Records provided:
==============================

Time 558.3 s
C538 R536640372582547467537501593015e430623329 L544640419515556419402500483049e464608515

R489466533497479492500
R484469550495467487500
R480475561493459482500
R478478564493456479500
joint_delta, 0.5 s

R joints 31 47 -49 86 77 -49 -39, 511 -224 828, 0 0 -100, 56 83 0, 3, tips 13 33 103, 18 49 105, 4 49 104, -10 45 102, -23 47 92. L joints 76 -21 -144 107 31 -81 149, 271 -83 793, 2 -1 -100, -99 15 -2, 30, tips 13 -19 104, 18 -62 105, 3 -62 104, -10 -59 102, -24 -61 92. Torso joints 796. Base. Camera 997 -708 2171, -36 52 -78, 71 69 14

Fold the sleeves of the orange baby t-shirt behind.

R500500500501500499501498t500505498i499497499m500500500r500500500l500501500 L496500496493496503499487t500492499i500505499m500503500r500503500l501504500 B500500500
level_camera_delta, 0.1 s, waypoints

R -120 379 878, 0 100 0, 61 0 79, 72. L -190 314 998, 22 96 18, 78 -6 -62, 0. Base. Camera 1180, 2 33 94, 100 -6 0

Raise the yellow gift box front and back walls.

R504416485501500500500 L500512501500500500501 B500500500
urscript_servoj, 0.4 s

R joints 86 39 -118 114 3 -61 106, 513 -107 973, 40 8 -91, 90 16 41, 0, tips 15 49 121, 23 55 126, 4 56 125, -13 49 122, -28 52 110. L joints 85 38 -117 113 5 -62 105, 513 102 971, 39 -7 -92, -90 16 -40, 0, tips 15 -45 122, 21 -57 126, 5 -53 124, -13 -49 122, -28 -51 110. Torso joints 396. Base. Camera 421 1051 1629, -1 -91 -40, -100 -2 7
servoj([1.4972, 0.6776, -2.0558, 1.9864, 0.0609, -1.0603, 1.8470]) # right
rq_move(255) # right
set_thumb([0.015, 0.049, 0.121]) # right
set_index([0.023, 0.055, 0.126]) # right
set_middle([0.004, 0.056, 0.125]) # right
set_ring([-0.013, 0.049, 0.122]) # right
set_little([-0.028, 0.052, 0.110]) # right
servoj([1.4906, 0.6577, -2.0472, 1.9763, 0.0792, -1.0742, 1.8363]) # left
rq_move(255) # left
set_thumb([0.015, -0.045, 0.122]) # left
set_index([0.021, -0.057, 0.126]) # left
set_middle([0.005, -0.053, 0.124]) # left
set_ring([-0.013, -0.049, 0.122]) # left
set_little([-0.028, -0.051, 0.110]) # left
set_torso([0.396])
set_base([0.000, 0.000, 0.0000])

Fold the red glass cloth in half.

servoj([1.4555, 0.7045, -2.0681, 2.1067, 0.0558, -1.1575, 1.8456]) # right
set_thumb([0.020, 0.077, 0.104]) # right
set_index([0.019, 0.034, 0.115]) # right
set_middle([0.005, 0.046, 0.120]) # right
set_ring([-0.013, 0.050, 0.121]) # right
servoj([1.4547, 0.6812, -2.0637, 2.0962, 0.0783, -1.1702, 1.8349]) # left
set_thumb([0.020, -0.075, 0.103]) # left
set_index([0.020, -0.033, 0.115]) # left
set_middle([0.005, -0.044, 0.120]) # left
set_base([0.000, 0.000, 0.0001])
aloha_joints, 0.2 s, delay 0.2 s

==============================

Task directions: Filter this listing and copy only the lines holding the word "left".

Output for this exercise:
servoj([1.4906, 0.6577, -2.0472, 1.9763, 0.0792, -1.0742, 1.8363]) # left
rq_move(255) # left
set_thumb([0.015, -0.045, 0.122]) # left
set_index([0.021, -0.057, 0.126]) # left
set_middle([0.005, -0.053, 0.124]) # left
set_ring([-0.013, -0.049, 0.122]) # left
set_little([-0.028, -0.051, 0.110]) # left
servoj([1.4547, 0.6812, -2.0637, 2.0962, 0.0783, -1.1702, 1.8349]) # left
set_thumb([0.020, -0.075, 0.103]) # left
set_index([0.020, -0.033, 0.115]) # left
set_middle([0.005, -0.044, 0.120]) # left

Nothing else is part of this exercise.